Maciertewicz ujawnił nazwiska dziesiątków oficerów WSI pracujących ciągle za granicą. Pomówił innych o patologiczne związki ze służbami, czego, jakoś nie potrafił udowodnić.

Reklama

Inny spaliłby się ze wstydu. Ale Antoni Macierewicz bryluje. Nie on jest winny, ale spiskujące przeciw niemu media i obca agentura. O naszym wczorajszym tekście powiedział "popłuczyny i bubel".

Prawda jest taka, że bez specjalnej przesady to raport Antoniego Macierewicza o WSI można by nazwać popłuczynami i bublem. Popłuczynami, bo afery, które w nim opisał, w dużej części przed nim, opisali już dziennikarze. Bublem, bo umieścił w nim wielu niewinnych ludzi.

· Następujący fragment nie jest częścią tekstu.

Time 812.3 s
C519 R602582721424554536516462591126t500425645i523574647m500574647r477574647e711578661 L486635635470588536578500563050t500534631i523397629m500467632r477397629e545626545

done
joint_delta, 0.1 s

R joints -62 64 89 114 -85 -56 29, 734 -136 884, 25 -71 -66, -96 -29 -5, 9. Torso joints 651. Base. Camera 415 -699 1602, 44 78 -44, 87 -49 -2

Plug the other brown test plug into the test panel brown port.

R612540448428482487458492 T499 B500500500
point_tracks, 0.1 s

Ale mniejsza o Macierewicza, bo on się nie zmieni. W dodatku ustawił się bardzo wygodnej pozycji. Pisze raport o WSI, ale to nie on, a prezydent odpowiada za jego treść. Pomawia w nim ludzi o związki z WSI, ale to minister obrony narodowej Bogdan Klich będzie ich przepraszał, a odszkodowania zostaną wypłacone z naszych podatków.

Problem ma Lech Kaczyński, który powinien autoryzować swoim podpisem nowe dzieło ministra – aneks do raportu. Ewidentnie widać, że prezydent nie ma ochoty niczego ujawniać. Ociąga się z tym od pięciu miesięcy, co samo w sobie jest już recenzją dokonań Macierewicza.

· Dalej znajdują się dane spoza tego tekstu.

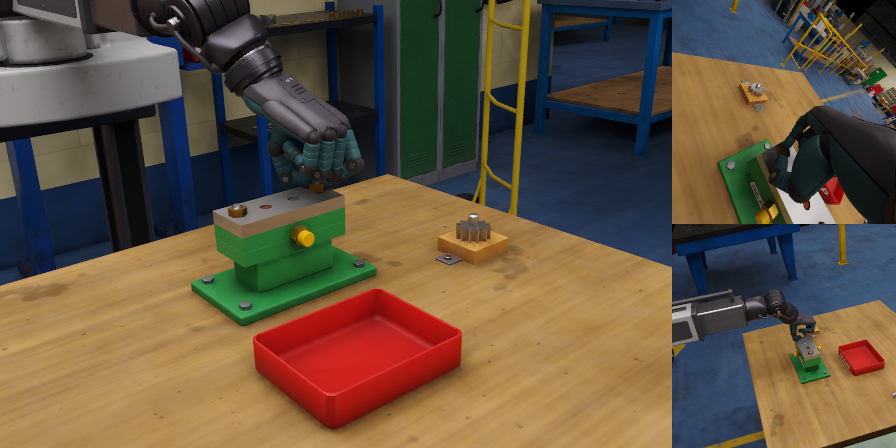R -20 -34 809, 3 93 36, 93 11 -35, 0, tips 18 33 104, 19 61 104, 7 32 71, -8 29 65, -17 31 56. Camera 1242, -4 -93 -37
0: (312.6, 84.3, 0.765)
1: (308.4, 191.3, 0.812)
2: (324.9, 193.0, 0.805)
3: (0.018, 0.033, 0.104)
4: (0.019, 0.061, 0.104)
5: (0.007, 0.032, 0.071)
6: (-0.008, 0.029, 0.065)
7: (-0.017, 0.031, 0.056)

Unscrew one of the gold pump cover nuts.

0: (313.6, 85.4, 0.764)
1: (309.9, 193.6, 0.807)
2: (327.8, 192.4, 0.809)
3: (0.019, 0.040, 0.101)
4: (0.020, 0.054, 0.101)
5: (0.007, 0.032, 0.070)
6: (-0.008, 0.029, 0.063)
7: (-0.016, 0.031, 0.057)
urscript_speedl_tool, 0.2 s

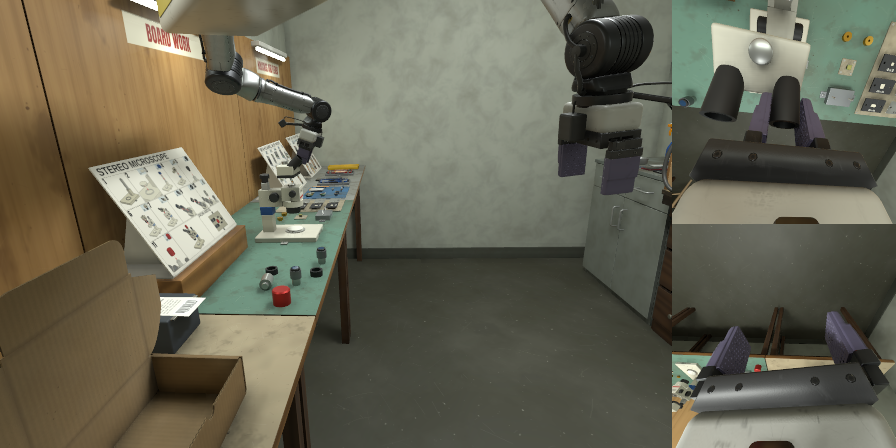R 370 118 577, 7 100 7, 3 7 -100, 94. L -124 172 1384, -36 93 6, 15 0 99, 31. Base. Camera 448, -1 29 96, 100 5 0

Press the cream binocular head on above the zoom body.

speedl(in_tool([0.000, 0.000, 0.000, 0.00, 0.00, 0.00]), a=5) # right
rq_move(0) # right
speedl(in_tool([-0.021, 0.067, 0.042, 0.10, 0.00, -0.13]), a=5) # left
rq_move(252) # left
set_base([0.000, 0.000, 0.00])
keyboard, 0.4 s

Lech Kaczyński ma dylemat. Podpisać i wystawić się na powszechną krytykę? Czy nie podpisywać, i narazić się na to, że Macierewicz trzaśnie drzwiami, i nazwie głowę państwa obrońcą układu? Kto jest czyim zakładnikiem w tej rozgrywce? Prezydent staje przed trudnym wyborem i tylko on za niego odpowiada – sam zresztą tego chciał, bo to on zaproponował takie rozwiązanie prawne.

Jest jednak sprawa, za którą Antoni Macierewicz odpowiada osobiście, i tej odpowiedzialności nie uniknie. Swoimi działaniami kompromituje proces rozliczania się z tajnymi służbami PRL i III RP. Święcie wierzy w swoją rację, nie dostrzega błędów, które sprawiły, że stał się tych rozliczeń największym wrogiem. Po spektakularnych akcjach Macierewicza nikt już nie uwierzy w żaden układ. Stare służby mogą być mu za to wdzięczne.